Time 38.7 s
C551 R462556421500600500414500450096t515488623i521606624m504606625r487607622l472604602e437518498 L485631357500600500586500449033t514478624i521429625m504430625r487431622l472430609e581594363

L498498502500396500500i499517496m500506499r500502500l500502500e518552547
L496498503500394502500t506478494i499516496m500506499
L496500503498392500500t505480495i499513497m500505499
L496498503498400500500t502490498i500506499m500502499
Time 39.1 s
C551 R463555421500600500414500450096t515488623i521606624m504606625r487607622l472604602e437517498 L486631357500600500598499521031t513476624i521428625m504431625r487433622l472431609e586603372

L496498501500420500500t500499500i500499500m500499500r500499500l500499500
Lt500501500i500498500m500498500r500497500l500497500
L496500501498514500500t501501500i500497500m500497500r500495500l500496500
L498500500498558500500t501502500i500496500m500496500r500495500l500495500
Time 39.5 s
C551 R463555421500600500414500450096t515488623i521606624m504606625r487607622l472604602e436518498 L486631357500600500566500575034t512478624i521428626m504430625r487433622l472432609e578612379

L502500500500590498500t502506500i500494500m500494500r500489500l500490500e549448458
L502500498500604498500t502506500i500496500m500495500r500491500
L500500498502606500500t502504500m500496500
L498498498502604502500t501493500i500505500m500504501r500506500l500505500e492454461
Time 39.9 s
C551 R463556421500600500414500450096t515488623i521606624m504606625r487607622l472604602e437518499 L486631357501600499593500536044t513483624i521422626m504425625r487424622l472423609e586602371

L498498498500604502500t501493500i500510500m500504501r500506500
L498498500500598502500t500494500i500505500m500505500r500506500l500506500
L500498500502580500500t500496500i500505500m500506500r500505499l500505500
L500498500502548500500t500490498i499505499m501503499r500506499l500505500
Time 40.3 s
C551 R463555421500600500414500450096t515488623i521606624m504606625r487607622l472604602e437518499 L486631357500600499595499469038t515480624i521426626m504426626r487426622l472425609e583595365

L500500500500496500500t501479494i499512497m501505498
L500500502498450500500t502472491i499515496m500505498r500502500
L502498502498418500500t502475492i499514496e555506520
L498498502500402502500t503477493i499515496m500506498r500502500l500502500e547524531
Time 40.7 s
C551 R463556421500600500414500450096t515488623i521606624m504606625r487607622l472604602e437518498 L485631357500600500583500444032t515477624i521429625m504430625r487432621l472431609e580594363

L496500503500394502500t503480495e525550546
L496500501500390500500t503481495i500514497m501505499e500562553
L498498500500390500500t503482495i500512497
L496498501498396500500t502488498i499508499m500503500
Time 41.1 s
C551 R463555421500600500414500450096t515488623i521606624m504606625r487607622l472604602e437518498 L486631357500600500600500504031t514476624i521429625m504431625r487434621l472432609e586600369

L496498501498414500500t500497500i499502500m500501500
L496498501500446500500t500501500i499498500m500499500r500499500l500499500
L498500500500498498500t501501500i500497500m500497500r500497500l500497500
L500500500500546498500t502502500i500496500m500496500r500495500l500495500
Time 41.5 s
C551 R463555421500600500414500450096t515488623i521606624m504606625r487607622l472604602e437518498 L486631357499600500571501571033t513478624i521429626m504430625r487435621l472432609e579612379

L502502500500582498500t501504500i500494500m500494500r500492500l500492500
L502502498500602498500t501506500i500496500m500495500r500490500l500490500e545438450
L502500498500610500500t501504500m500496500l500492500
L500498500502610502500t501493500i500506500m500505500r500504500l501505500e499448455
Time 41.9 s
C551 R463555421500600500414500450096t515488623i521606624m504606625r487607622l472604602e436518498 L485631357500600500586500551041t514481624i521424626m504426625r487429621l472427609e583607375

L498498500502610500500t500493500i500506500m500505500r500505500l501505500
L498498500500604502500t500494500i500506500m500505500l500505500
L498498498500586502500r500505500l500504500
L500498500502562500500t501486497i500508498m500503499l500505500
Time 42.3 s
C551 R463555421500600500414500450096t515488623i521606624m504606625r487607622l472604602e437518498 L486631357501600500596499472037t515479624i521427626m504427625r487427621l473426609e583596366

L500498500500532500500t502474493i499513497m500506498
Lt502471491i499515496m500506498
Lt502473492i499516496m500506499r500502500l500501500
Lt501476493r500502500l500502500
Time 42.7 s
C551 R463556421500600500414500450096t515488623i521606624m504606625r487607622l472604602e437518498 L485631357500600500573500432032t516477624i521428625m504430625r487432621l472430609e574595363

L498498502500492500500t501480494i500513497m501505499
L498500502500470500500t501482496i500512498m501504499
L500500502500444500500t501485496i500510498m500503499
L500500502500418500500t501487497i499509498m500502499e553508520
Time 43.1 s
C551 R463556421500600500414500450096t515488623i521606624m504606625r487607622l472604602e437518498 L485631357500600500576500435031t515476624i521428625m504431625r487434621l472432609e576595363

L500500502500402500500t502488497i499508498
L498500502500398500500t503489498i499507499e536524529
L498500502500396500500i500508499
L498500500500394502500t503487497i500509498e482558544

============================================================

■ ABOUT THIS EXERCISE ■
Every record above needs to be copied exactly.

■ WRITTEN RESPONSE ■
Time 38.7 s
C551 R462556421500600500414500450096t515488623i521606624m504606625r487607622l472604602e437518498 L485631357500600500586500449033t514478624i521429625m504430625r487431622l472430609e581594363

L498498502500396500500i499517496m500506499r500502500l500502500e518552547
L496498503500394502500t506478494i499516496m500506499
L496500503498392500500t505480495i499513497m500505499
L496498503498400500500t502490498i500506499m500502499
Time 39.1 s
C551 R463555421500600500414500450096t515488623i521606624m504606625r487607622l472604602e437517498 L486631357500600500598499521031t513476624i521428625m504431625r487433622l472431609e586603372

L496498501500420500500t500499500i500499500m500499500r500499500l500499500
Lt500501500i500498500m500498500r500497500l500497500
L496500501498514500500t501501500i500497500m500497500r500495500l500496500
L498500500498558500500t501502500i500496500m500496500r500495500l500495500
Time 39.5 s
C551 R463555421500600500414500450096t515488623i521606624m504606625r487607622l472604602e436518498 L486631357500600500566500575034t512478624i521428626m504430625r487433622l472432609e578612379

L502500500500590498500t502506500i500494500m500494500r500489500l500490500e549448458
L502500498500604498500t502506500i500496500m500495500r500491500
L500500498502606500500t502504500m500496500
L498498498502604502500t501493500i500505500m500504501r500506500l500505500e492454461
Time 39.9 s
C551 R463556421500600500414500450096t515488623i521606624m504606625r487607622l472604602e437518499 L486631357501600499593500536044t513483624i521422626m504425625r487424622l472423609e586602371

L498498498500604502500t501493500i500510500m500504501r500506500
L498498500500598502500t500494500i500505500m500505500r500506500l500506500
L500498500502580500500t500496500i500505500m500506500r500505499l500505500
L500498500502548500500t500490498i499505499m501503499r500506499l500505500
Time 40.3 s
C551 R463555421500600500414500450096t515488623i521606624m504606625r487607622l472604602e437518499 L486631357500600499595499469038t515480624i521426626m504426626r487426622l472425609e583595365

L500500500500496500500t501479494i499512497m501505498
L500500502498450500500t502472491i499515496m500505498r500502500
L502498502498418500500t502475492i499514496e555506520
L498498502500402502500t503477493i499515496m500506498r500502500l500502500e547524531
Time 40.7 s
C551 R463556421500600500414500450096t515488623i521606624m504606625r487607622l472604602e437518498 L485631357500600500583500444032t515477624i521429625m504430625r487432621l472431609e580594363

L496500503500394502500t503480495e525550546
L496500501500390500500t503481495i500514497m501505499e500562553
L498498500500390500500t503482495i500512497
L496498501498396500500t502488498i499508499m500503500
Time 41.1 s
C551 R463555421500600500414500450096t515488623i521606624m504606625r487607622l472604602e437518498 L486631357500600500600500504031t514476624i521429625m504431625r487434621l472432609e586600369

L496498501498414500500t500497500i499502500m500501500
L496498501500446500500t500501500i499498500m500499500r500499500l500499500
L498500500500498498500t501501500i500497500m500497500r500497500l500497500
L500500500500546498500t502502500i500496500m500496500r500495500l500495500
Time 41.5 s
C551 R463555421500600500414500450096t515488623i521606624m504606625r487607622l472604602e437518498 L486631357499600500571501571033t513478624i521429626m504430625r487435621l472432609e579612379

L502502500500582498500t501504500i500494500m500494500r500492500l500492500
L502502498500602498500t501506500i500496500m500495500r500490500l500490500e545438450
L502500498500610500500t501504500m500496500l500492500
L500498500502610502500t501493500i500506500m500505500r500504500l501505500e499448455
Time 41.9 s
C551 R463555421500600500414500450096t515488623i521606624m504606625r487607622l472604602e436518498 L485631357500600500586500551041t514481624i521424626m504426625r487429621l472427609e583607375

L498498500502610500500t500493500i500506500m500505500r500505500l501505500
L498498500500604502500t500494500i500506500m500505500l500505500
L498498498500586502500r500505500l500504500
L500498500502562500500t501486497i500508498m500503499l500505500
Time 42.3 s
C551 R463555421500600500414500450096t515488623i521606624m504606625r487607622l472604602e437518498 L486631357501600500596499472037t515479624i521427626m504427625r487427621l473426609e583596366

L500498500500532500500t502474493i499513497m500506498
Lt502471491i499515496m500506498
Lt502473492i499516496m500506499r500502500l500501500
Lt501476493r500502500l500502500
Time 42.7 s
C551 R463556421500600500414500450096t515488623i521606624m504606625r487607622l472604602e437518498 L485631357500600500573500432032t516477624i521428625m504430625r487432621l472430609e574595363

L498498502500492500500t501480494i500513497m501505499
L498500502500470500500t501482496i500512498m501504499
L500500502500444500500t501485496i500510498m500503499
L500500502500418500500t501487497i499509498m500502499e553508520
Time 43.1 s
C551 R463556421500600500414500450096t515488623i521606624m504606625r487607622l472604602e437518498 L485631357500600500576500435031t515476624i521428625m504431625r487434621l472432609e576595363

L500500502500402500500t502488497i499508498
L498500502500398500500t503489498i499507499e536524529
L498500502500396500500i500508499
L498500500500394502500t503487497i500509498e482558544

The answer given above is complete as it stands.